Since the death of his sister in 2012 in a car crash caused by a driver who was under the influence of marijuana, Dr Drum has dedicated himself to public education on the risks of cannabis use, addressing schools, law enforcement and professional forums across the United States. A member of the International Academy on the Science and Impact of Cannabis (IASIC), he has contributed to its scientific library and served on the California Impaired Driving Task Force from 2018 to 2021.
Dr Drum was in Melbourne in October to address the Youth Forum Breathtaker Series organised by the Drug Advisory Council of Australia (DACA), at which time he spoke to News Weekly.
This article is Part 1 of 2.
My state, California, was one of the first states to legalise the medical use - or the fraud of medical use - of marijuana back in 1996. I knew full well as a pharmacist that this was a fraud.

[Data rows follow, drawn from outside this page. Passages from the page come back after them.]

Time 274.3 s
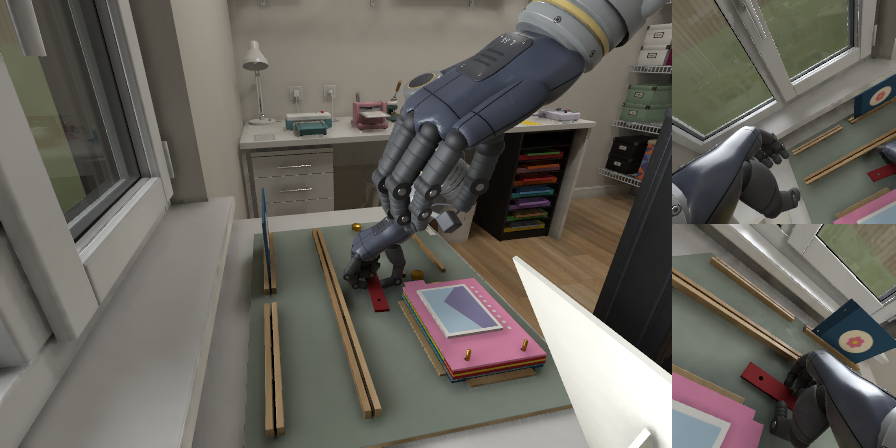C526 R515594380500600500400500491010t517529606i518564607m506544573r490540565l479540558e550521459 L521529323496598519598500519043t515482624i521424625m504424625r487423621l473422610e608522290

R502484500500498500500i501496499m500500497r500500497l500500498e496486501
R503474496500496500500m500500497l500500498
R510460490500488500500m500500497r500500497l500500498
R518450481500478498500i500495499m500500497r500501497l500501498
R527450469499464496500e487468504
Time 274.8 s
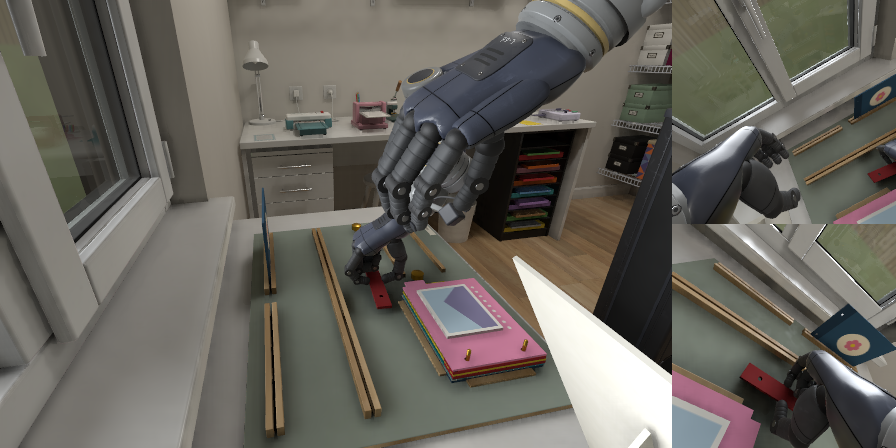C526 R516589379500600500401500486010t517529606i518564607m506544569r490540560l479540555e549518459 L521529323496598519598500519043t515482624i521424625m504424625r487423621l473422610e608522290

Going back to 1985 for a moment, the U.S. government, through the Food and Drug Administration, approved the use of dronabinol, also known as THC, which is the psychoactive component in marijuana. It was approved as a purely synthesised Delta-9 THC molecule.
I used it as an oncology pharmacist on cancer patients. The indication for use was in cancer patients for nausea and vomiting caused by the chemotherapy. So, I have experience using it as a pharmacist.
Again, I'm a clinical pharmacist, so I work in the hospital where people get their chemo, and I work with the physicians, I go on rounds, and I see the patients. So, I have immediate experience of how medications were being used and how successful they were. And dronabinol was not that successful. In fact, our national oncology group does not support the use of dronabinol as an antiemetic for chemotherapy.
Back in 1985, dronabinol was also approved for AIDS wasting syndrome. As an oncology pharmacist, I would see those immune-compromised patients as well in the hospital. So, I have a wide variety of experience in working with AIDS patients.
In the mid-1990s, the protease inhibitor drug class came out, and that revolutionised how we treat AIDS and HIV and has turned it into basically a chronic infection, kind of like diabetes. Till then, dronabinol was used to help bolster the weight of those people who had contracted HIV and had AIDS wasting, which is basically them losing weight. They would have a lot of diarrhea, they couldn't gain weight because of all the various infections they would get.
So, it was really kind of a way of making them feel happy that we could give them something that stimulated their appetite. As we know, one of the effects of marijuana is the munchies. And so that was the other indication for dronabinol back in 1985.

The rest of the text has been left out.